Is it still "the holy city?" I think of the Psalmist saying "Walk about Zion,and go round about her: tell the towers thereof. Mark ye well her bulwarks..." and "...if I prefer not Jerusalem above my chief joy." I think that he was thinking not only of the physical appearance and location, but of all God's promises regarding it.

From Psalm 89:
3 "I have made a covenant with my chosen, I have sworn unto David my servant,..."

29 "His seed also will I make to endure for ever, and his throne as the days of heaven.

30 If his children forsake my law, and walk not in my judgments;

31 If they break my statutes, and keep not my commandments;

32 Then will I visit their transgression with the rod, and their iniquity with stripes.

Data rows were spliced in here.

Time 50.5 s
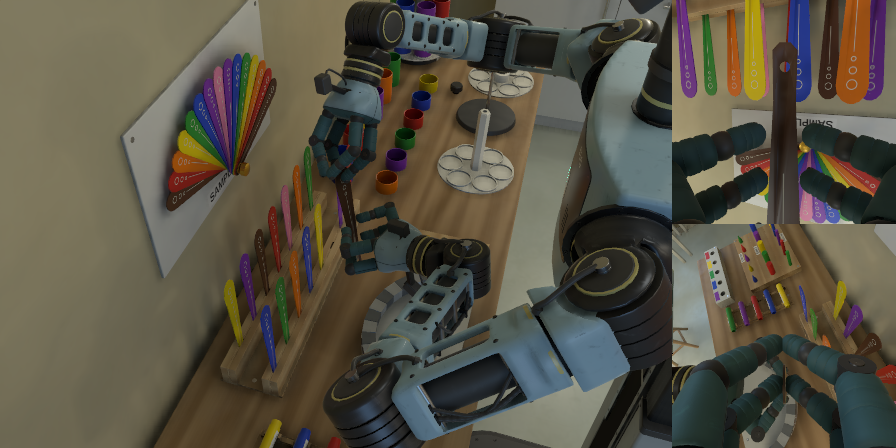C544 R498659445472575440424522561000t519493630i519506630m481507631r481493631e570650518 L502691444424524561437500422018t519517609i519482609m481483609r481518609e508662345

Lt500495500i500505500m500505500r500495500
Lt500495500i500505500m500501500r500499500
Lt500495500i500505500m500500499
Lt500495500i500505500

33 Nevertheless my lovingkindness will I not utterly take from him, nor suffer my faithfulness to fail."

From Ezekiel
19 "And I will give them one heart, and I will put a new spirit within you; and I will take the stony heart out of their flesh, and will give them an heart of flesh:

20 That they may walk in my statutes, and keep mine ordinances, and do them: and they shall be my people, and I will be their God."

From Romans
"I say then, Hath God cast away his people? God forbid."
"I say then, Have they stumbled that they should fall? God forbid:"

June 1, 2010

TEXAS

Home again, home again, jiggety-jog. Except it's not quite home, since home is Jerusalem. I guess I have two homes. Or zero, depending on how you look at it.

I got a little too hot today. Which felt really good, which means it wasn't really too hot at all. It's been six months since I've been so hot. I've really missed it.

I have over 300 hundred pictures on my camera, which means about 60 good ones, if I ever get around to uploading them.